Miserable from Allergies?
Monday, October 3, 2011
LifeTime WeightLoss in Anika Christ, Digestive Health, Metabolism, allergies

Written by: Anika Christ, RD, CISSN, CPT - Life Time Fitness

Do you regularly experience itchy eyes, a stuffy nose and phlegm-filled throat? At this time of year, these symptoms are about as prevalent to Americans as fantasy football. Allergies seem to be on the rise, and if you are like most individuals, you’ve probably dabbled in some of the drugs and sprays geared towards decreasing these symptoms.  But many of us don’t find relief from these treatments, because we’ve either become immune to their long-term use or because we’re not interested in common side effects, such as fatigue or depletion of nutrients and gut flora. 

Whatever the case, be sure that your typical health routine (nutrition, exercise and supplements) actually helps relieve your pain, not heighten your symptoms.  If you are a seasonal sufferer, try these tips below today.


When it comes to nutrition, you want to focus on foods that can help fight off inflammation and avoid foods that will enhance it. 
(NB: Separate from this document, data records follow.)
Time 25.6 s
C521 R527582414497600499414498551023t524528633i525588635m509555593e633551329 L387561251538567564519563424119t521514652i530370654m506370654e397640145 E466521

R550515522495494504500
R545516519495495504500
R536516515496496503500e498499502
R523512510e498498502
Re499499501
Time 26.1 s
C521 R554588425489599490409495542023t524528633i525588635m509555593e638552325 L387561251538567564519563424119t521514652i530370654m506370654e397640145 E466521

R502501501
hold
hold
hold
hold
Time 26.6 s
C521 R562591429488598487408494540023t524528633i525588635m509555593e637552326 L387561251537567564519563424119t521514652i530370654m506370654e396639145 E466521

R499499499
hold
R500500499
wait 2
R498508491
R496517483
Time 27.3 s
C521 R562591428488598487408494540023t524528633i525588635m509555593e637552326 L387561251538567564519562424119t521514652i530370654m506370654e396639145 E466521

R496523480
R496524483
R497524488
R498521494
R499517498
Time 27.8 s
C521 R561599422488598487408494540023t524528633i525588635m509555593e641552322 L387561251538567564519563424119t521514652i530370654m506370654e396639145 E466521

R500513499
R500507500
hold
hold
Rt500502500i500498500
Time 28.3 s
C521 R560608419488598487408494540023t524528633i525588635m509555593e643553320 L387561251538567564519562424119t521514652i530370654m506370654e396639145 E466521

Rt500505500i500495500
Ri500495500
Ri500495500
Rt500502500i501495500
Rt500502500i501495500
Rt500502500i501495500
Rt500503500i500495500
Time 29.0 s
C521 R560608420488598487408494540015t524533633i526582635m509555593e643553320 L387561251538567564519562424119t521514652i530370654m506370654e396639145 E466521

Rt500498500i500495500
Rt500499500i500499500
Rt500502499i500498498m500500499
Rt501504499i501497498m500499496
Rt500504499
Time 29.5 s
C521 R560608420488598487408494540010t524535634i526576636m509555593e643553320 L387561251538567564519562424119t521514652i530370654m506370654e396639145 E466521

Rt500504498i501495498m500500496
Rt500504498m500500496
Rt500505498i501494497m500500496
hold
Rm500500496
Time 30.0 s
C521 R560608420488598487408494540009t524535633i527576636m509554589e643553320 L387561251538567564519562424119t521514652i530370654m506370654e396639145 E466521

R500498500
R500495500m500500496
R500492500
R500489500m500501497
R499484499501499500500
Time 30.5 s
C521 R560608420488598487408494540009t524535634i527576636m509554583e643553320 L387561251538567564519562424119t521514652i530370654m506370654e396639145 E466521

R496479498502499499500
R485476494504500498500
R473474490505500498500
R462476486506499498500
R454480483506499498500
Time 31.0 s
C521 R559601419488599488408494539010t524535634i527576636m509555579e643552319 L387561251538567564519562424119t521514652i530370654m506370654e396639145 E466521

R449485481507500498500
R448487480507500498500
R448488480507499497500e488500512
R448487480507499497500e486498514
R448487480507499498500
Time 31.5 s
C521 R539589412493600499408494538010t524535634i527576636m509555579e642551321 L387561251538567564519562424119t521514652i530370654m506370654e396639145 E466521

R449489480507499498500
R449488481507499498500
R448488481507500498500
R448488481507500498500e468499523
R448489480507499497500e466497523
  1. Don’t forget your omega-3s: These nutrients (ALA and EPA, in particular) fight inflammation, and in turn, can decrease related symptoms. Foods high in omega-3s include coldwater fish, walnuts, flaxseed and grass-fed meats.
  2. Add some spice to your life!  Chili powder, hot pepper and hot mustards can act as natural decongestants. Add them to your meals to help keep your airways clean.
  3. Drink tea. Some hot teas can help calm and cool your throat. Add a small amount of organic honey to help defuse any scratchiness or irritation. 
  4. Ditch your top allergen foods.  Some seasonal allergy sufferers actually have food sensitivities. The obvious culprits include cow dairy, wheat, gluten, corn, soy and peanuts.  Try to avoid these foods during prime-time allergy season to help keep your body free from additional inflammation and your mucous levels low.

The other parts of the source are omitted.